Aku harus bagaimana?
Aku harus menulis apa?
Aku resah, kau gelisah
Masyarakat entah

Ya sudah
begini saja, patuhi saja petunjuk pemerintah
Yang sudah merupakan hasil musyawarah
bersama para ahli dan pakar
Kamu tak usah ngeyel, tak usah sok pemberani
Daripada nanti terpapar
Dan akhirnya mati

“Jangan takut virus Corona.”
“Takutlah pada Tuhan.”
kata seseorang yang sok iman tapi tak tahu aturan Tuhan
Kalimat itu selintas benar,
tapi menentang sunatullah, hukum alam.
Bermain api, hangus
Bermain air, basah.
Itulah sunatullah.
Virus dan penyakit
Wajib kita hindari

Jangan sembrono
Agar kita tak kelihatan bodho

Kulon progo, 29/3/2020.



Didik Komaidi, lahir di Magetan 1972. Sejak tahun 2006 mengajar bahasa Arab di MAN  Kulonprogo dan berdomisili di Ngestiharo Wates.  Saat ini sedang menempuh S3 di UIN Sunan Kalijaga.
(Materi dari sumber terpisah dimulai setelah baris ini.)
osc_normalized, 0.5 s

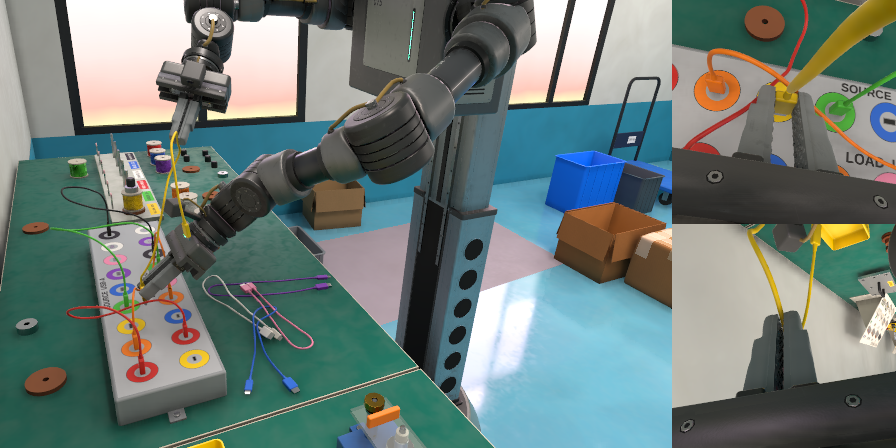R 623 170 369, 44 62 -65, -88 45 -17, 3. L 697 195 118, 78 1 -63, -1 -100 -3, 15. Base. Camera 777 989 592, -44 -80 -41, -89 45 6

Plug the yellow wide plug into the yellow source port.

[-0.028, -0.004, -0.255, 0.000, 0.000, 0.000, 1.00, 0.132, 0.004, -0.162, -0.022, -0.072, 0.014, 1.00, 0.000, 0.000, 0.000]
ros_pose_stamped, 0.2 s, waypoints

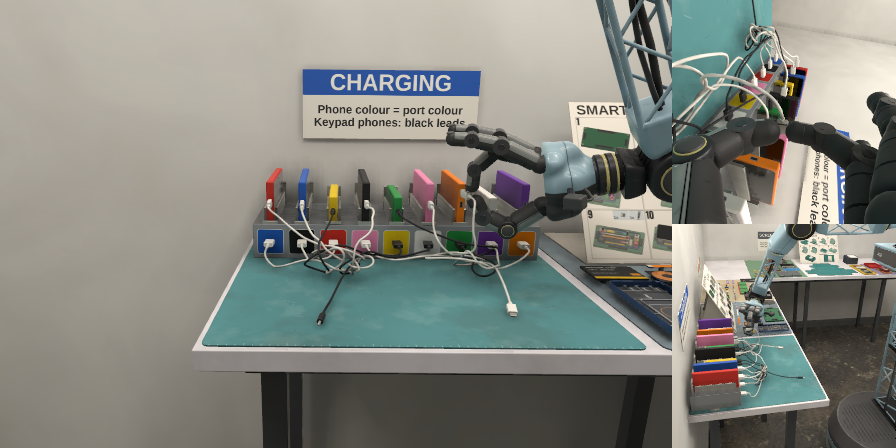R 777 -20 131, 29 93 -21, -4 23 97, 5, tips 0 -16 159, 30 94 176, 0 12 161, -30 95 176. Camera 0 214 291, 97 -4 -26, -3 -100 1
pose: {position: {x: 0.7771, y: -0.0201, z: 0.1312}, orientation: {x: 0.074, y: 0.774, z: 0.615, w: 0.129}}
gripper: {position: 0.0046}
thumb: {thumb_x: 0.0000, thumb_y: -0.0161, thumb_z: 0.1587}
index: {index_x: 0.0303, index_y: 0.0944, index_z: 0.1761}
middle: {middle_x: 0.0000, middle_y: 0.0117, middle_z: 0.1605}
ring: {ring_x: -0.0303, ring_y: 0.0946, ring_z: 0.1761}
Karyanya masuk di buku antologi bersama: Embun Tajali (FKY, 1999), Jakarta dalam Puisi Mutakhir (DKJ, 2000), Seorang Gadis, Sesobek Indonesia (antologi puisi Kulonprogo, 2006), Antariksa Dada (temu penyair tiga kota: Yogya Kulonprogo Purworejo, 2008), dan Nyanyian Bukit Menoreh (antologi 27 Penyair Kulonprogo, 2015), Kembar Mayang (kumpulan cerpen, 2020).
*** ----- ***



LATIFAH JAHRO



Palsu

Terkadang apa yang terlihat tak sama dengan yang tersirat
Terkadang apa yang dirasa tak sama dengan raut wajah
Terkadang yang terlihat nyata adalah semu
Terkadang yang terlihat bahagia hanyalah senyuman palsu

Ingin kutulis bahwa batinku menderita
Seakan tergambar layaknya gelapnya langit malam ini
Datang dan menutupi segala kepalsuan
Bahkan tak kan tersembuhkan oleh mentari pagi

Sungguh sakit merasuk ke relung jiwa
Meresap ke setiap nadi-nadinya
Mengalir bersama tetes darah
Menyebar ke segala penjuru raga

Bisakah air mata menghapus segala kepalsuan
Yang tampak di depan mata
Adakah yang dapat dipercaya
Tanpa bayang-bayang kepalsuan

Kokap, 2020



Latifah Jahro, lahir di Kulonprogo, 22 Desember 1992. Lulusan S1 pendidikan Bahasa jawa. Kesehariannya adalah guru Bahasa Jawa di SMA N 1 Wates. Tulisannya pernah dimuat majalah  Djaka Lodang. Karyanya juga masuk di buku antologi bersama: Tilik Wewisik (Antologi Geguritan Disbud DIY, 2019) dan Kluwung Lukisan Maha Cahaya (antologi puisi dan prosa komunitas Sastra-Ku, 2020). Tinggal di Kokap Kulonprogo.

*** ----- ***

Tidak ada komentar:

Posting Komentar

  K A R Y A     AHMAD MALIKI MASHAR     Suluh Penyuluh   Mulut berbisa mengurut luka Menepuk dada tersuruk bangga Berlulur s...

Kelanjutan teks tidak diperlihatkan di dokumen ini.